To my mind, the design of a website or a poster or a database reflects the ideas and values and ideology and physical experience of the people who made it, and it also reflects the way they imagine the people who will use that system or item. My ideas here are informed by my experiences with cultural studies, media studies, hell, even semiotics and the fundamentals of textual analysis. This concept is a very basic prerequisite for thinking and writing about culture in media, communications and cultural studies literature. I’ve taught it a million times to a zillion students. I can’t even begin to contemplate not believing this. It’s the foundation for much of my thinking about power and privilege and broader social relations. So I’ve found this semester quite frustrating. But let’s return to my original discussion.

Organising items or data systems and controlling language
This all means that a database is not a neutral or objective system or structure. It is not only a reflection of ideology (and culture), it is also continually remaking and restating this culture and ideology. We’ve demonstrated this in class when each of us has come up with quite different architecture for the same database proposal. I think this is why I find the discussions about library and museum management of Aboriginal and Torres Strait Islander culture so interesting. It’s in this literature (which I sought out myself) that I’ve found discussions about how databases and other library systems articulate race and class and power. The best example of this is the ATSILIRN alternative thesaurus.

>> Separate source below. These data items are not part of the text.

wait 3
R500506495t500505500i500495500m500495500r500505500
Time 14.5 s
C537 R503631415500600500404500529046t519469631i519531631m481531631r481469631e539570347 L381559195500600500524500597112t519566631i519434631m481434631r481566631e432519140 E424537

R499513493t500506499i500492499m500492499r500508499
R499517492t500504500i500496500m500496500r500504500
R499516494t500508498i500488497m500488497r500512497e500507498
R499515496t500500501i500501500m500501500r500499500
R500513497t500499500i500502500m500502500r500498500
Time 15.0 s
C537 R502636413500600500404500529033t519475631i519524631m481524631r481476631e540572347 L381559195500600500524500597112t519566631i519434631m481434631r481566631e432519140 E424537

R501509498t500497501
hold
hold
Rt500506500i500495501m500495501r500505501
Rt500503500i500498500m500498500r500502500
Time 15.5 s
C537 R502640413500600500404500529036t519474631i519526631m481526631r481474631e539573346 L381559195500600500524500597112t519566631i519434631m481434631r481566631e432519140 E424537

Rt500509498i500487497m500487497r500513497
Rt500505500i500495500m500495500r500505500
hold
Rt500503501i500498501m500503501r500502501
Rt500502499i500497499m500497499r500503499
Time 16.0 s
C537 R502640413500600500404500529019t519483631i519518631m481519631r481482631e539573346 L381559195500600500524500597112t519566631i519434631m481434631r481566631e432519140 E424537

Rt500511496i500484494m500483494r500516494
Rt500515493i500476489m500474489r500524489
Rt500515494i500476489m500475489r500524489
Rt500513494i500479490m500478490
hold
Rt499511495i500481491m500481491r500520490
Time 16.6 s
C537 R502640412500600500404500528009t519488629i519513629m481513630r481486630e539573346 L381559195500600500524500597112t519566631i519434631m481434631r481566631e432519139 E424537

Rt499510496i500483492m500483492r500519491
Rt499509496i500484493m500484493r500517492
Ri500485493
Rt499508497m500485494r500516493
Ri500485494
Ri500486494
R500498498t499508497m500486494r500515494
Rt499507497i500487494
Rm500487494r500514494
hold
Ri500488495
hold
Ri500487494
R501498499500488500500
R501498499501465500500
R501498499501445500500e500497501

In the simplest terms, indices or thesauri are controlled languages for describing items. When you enter information about an item into a database, you have to fill in fields like ‘title’, ‘author’, ‘year created’, etc. You could, potentially put any old information in there. The other week when we were discussing indexing I heard my first in-class comment from a lecturer about how language changes over time and how a word used by me today mightn’t mean the same in 50 years time. It was almost a discussion about cultural specificity, but there was no discussion of power or any self-reflexivity. But most database designers recognise this (though they might perceive it as ‘error’ or as aberration) and so try to control what can be entered into the fields. You can do this by adding constraints like only allowing numbers to be entered, or only allowing one of a number of options in a drop down menu to be selected. But you can also use specific indices or thesauri to control the words that are entered into the database. If, then, there are only five words specifying race in your thesaurus, and all of them created by and reflecting 19th century Anglocentric discourse, you can see where Dodson is coming from when he writes

We have been referred to and catalogued as ‘savages’ or ‘primitive’ while Western industrial peoples are referred to as advanced and complex (Mick Dodson, 1993, quote from the ATSILIRN).

Standardisation
I’ve wondered away from my initial point in quite a serious way, here. But it’s important to discuss this stuff, because all databases managing the records of library and museum and other collections employ controlled vocabularies of some sort. They might be in the indices and thesauri, but they are also in the metadata – the information about data – that is used to organise items within a archiving system. There are various types of metadata, and they gain their value from being standardised. Standardised metadata systems are really lists of fields which have been agreed on by various communities (usually in a formal sense, after intense negotiation, as in the case of Dublin Core).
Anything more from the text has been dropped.